Rudolf Elmer, who handed over bank client data to WikiLeak's Julian Assange this week, was detained in Zurich late yesterday as prosecutors investigate possible breaches of Swiss banking secrecy laws.
Elmer, a former employee of Julius Baer Group Ltd. in the Cayman Islands, on Jan. 17 handed two compact discs with data on about 2,000 cross-border bank accounts to Assange. A Zurich court fined Elmer yesterday for breaking the country's client- secrecy laws and making a death threat against a bank employee in a case unrelated to WikiLeaks, according to BusinessWeek.
Julius Baer, which said it had taken note of the verdict against Elmer, has dismissed the Swiss-born banker's accusations as baseless.
The data from Elmer is the latest in a string of information leaks from the secretive world of Swiss banking, which has been forced into some concessions because of international pressure.

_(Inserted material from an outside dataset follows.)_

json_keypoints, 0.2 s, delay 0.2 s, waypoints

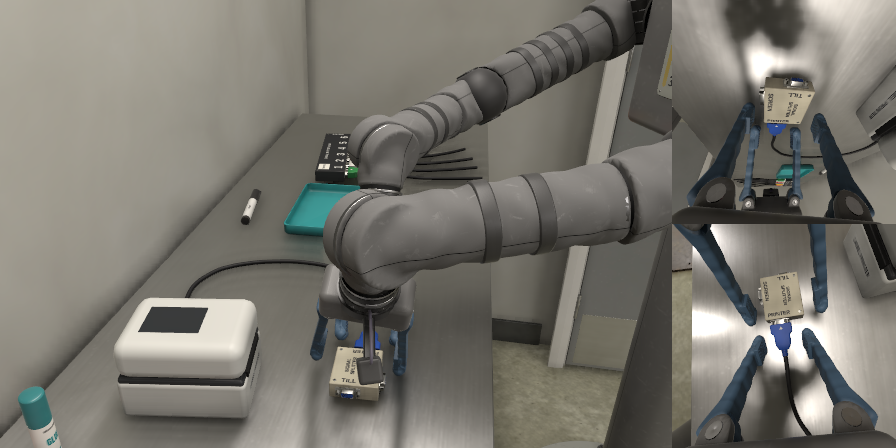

Foreign nations seeking to fill budget deficits are becoming more aggressive in pursuing assets-often undeclared at home-held in offshore centres such as Switzerland.
The US clinched a major victory against Switzerland in extracting more than 4,000 sets of confidential data on wealthy Americans with accounts at UBS.
An additional 18,000 US taxpayers with secret accounts overseas voluntarily came forward to the Internal Revenue Service under a leniency deal the tax-collection agency offered in 2009, Financial News reports.